Article Text
Abstract
Background Triple antibody cocktail immunohistochemical staining is routinely used as an ancillary method to establish a diagnosis of prostate cancer in biopsies with small foci of atypical glands. Crush artefact can distort surgical margins in radical prostatectomy specimens, occasionally making it difficult to diagnose a positive margin.
Aim To investigate the ability of a cocktail stain to distinguish carcinoma from benign prostatic glands at the edge of crushed margins in prostatectomy specimens.

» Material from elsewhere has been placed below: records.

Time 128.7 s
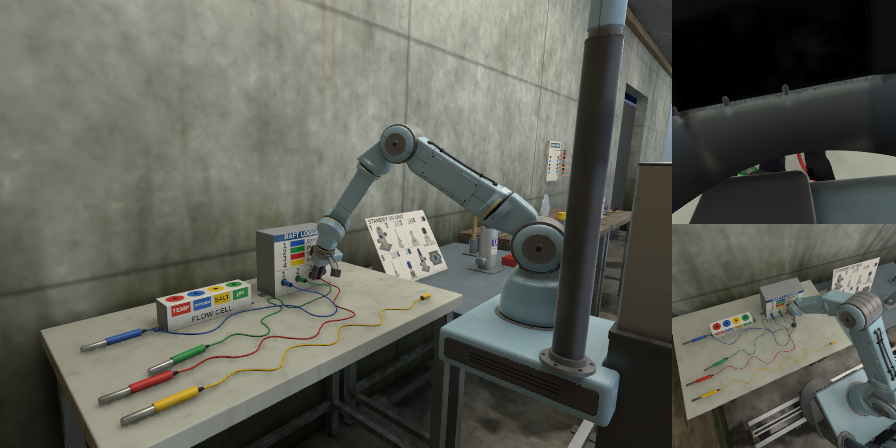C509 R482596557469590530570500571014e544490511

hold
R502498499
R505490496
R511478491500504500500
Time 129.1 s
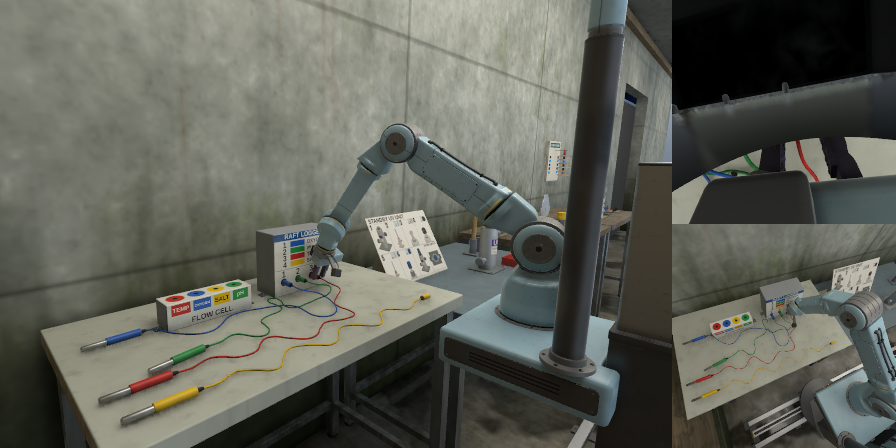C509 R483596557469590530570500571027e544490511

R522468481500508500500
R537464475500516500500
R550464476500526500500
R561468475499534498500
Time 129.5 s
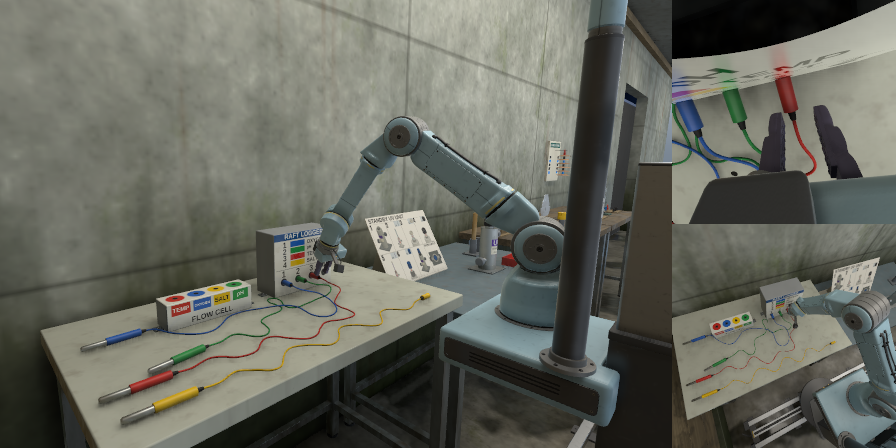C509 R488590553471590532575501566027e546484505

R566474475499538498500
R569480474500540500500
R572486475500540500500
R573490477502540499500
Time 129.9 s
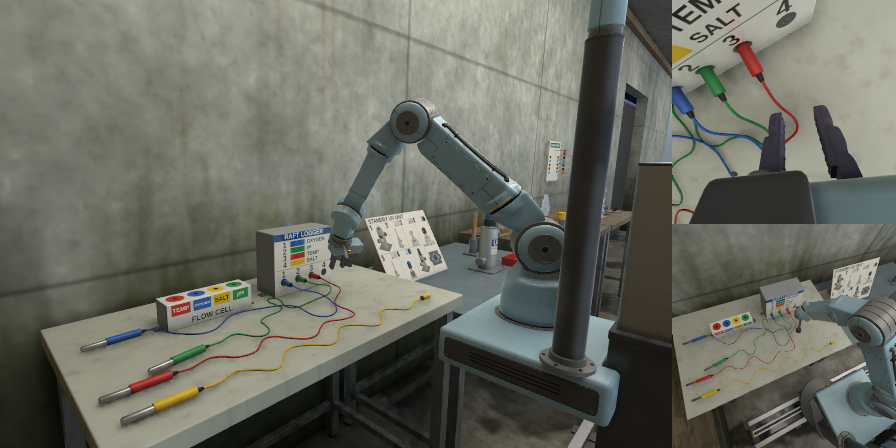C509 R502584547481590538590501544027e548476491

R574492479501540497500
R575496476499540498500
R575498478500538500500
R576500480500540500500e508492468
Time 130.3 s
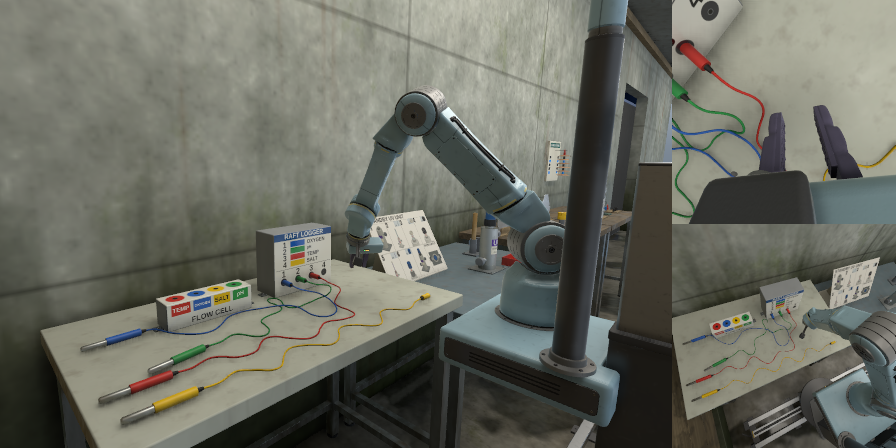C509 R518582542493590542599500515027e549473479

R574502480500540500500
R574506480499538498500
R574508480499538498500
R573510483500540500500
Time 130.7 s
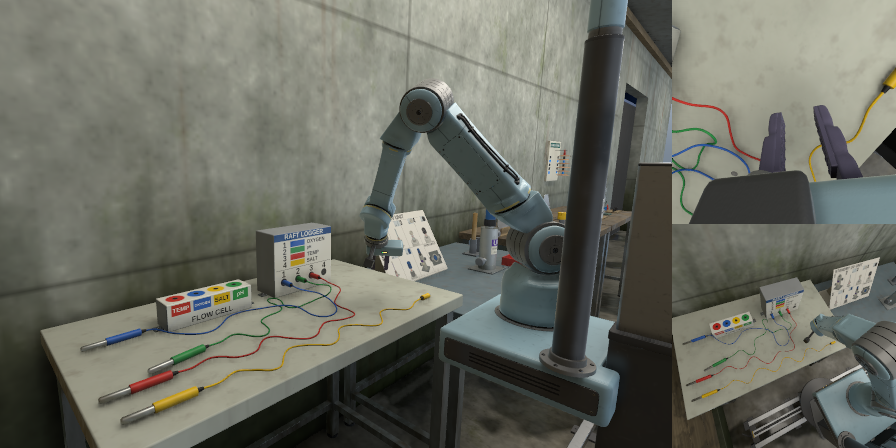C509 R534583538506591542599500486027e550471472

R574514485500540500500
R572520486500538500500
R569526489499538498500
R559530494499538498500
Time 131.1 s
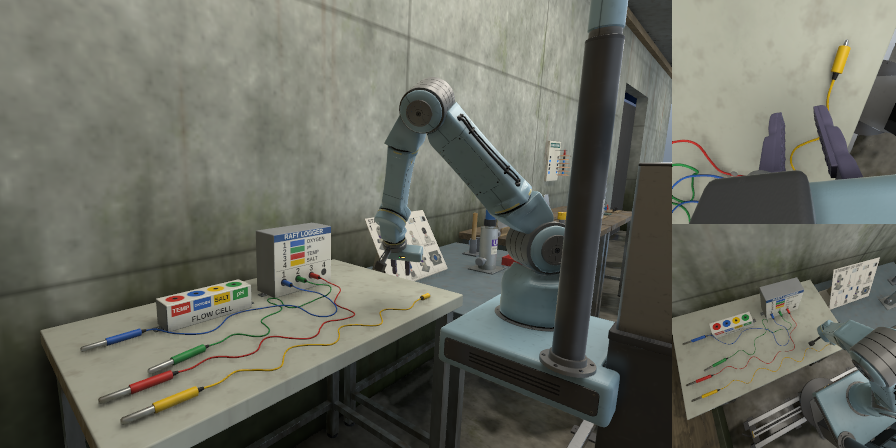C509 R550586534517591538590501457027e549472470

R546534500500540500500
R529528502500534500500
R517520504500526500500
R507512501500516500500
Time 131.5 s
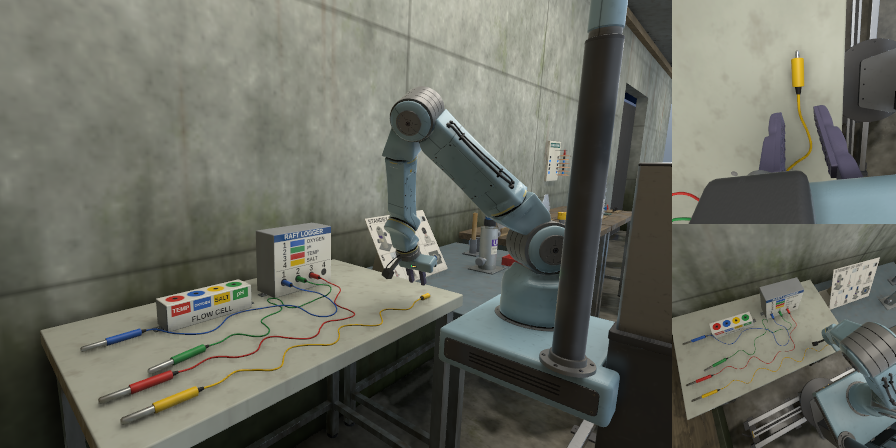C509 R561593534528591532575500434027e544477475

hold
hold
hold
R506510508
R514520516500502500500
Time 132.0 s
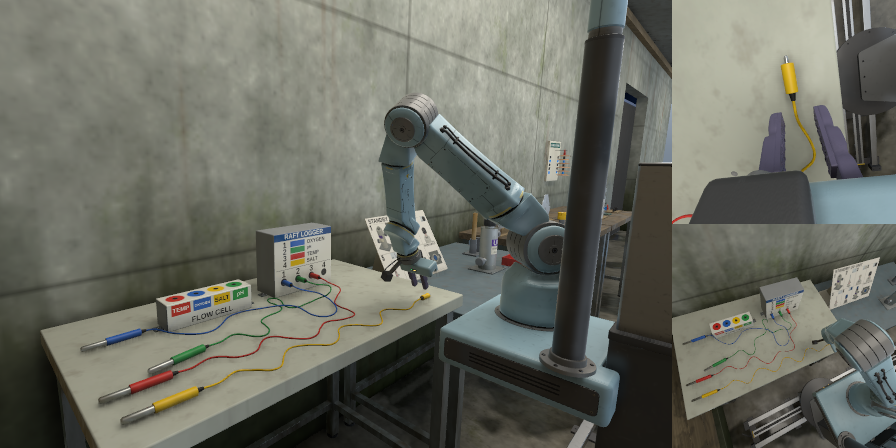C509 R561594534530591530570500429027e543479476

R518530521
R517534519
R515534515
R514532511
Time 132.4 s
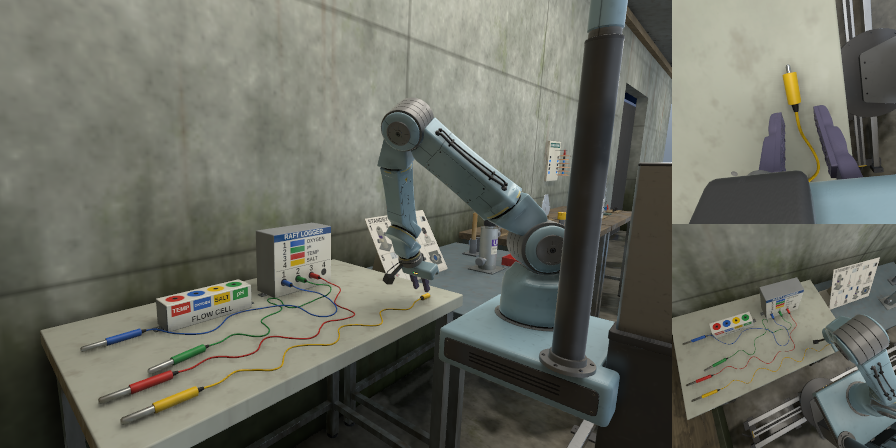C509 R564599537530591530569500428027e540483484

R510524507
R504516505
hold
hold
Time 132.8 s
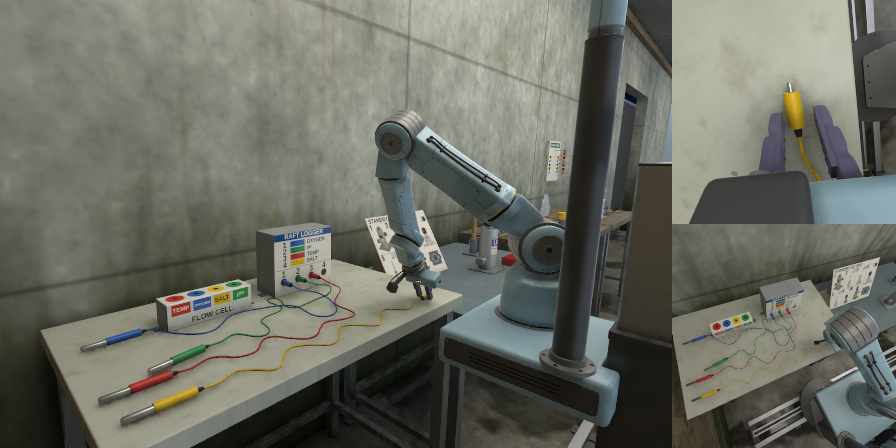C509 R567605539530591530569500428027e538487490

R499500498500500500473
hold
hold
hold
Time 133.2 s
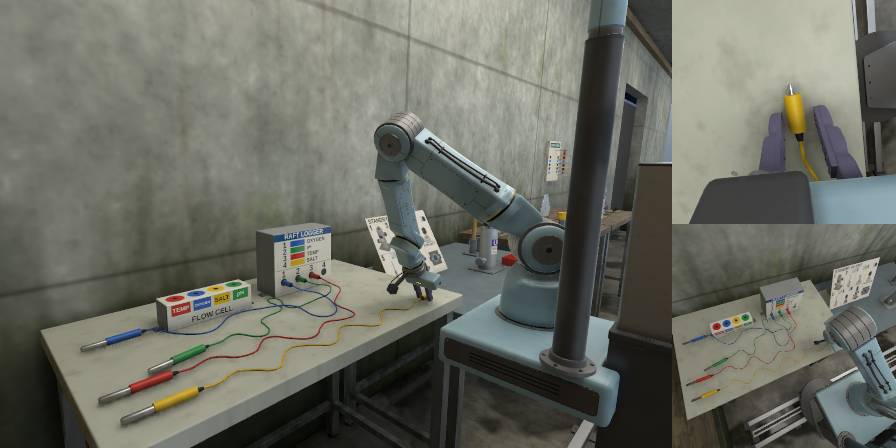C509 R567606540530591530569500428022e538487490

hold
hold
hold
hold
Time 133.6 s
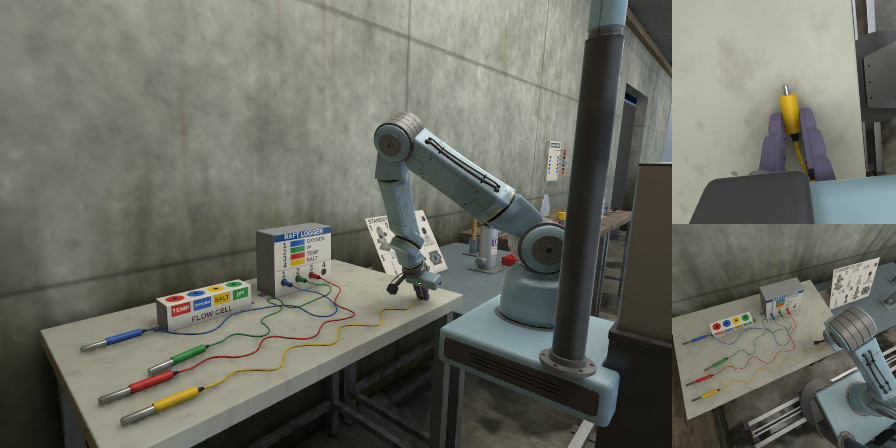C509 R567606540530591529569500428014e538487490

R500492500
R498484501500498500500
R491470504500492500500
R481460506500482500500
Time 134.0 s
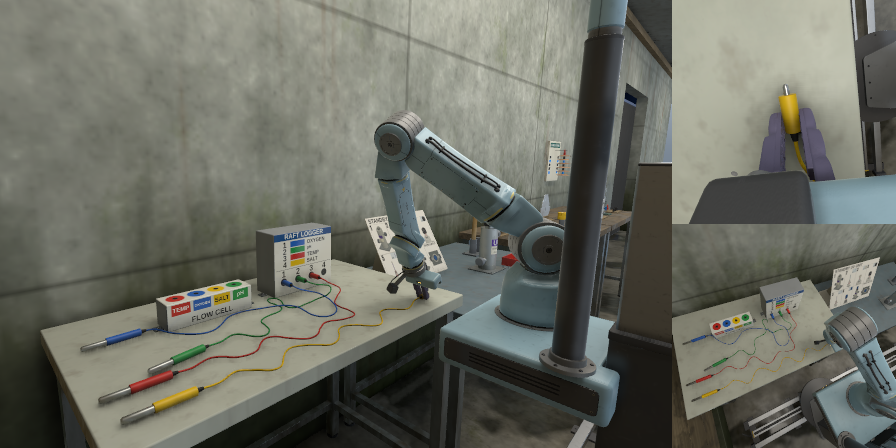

Methods 10 radical prostatectomy specimens with crushed benign glands at the surgical margins, and 20 with crushed margins positive for carcinoma were retrieved from the pathology archives. The latter included 16 (80%) with positive apical margins, 2 (10%) incised intraprostatic margins, and 1 (5%) soft tissue margin. Two-colour triple antibody stain using a cocktail of antibodies against α-methylacyl coenzyme A racemase (AMACR), high molecular weight keratin and p63 was performed on all the selected cases.
Results In 10/10 specimens with crushed benign glands, basal cell staining continued to be detectable, while AMACR staining was negative in all cases (0/10). In the positive margin cases, none of the crushed glands expressed basal cell marker staining (0/20), whereas 14/20 (70%) of the cases showed variable levels of AMACR positivity at the inked margin.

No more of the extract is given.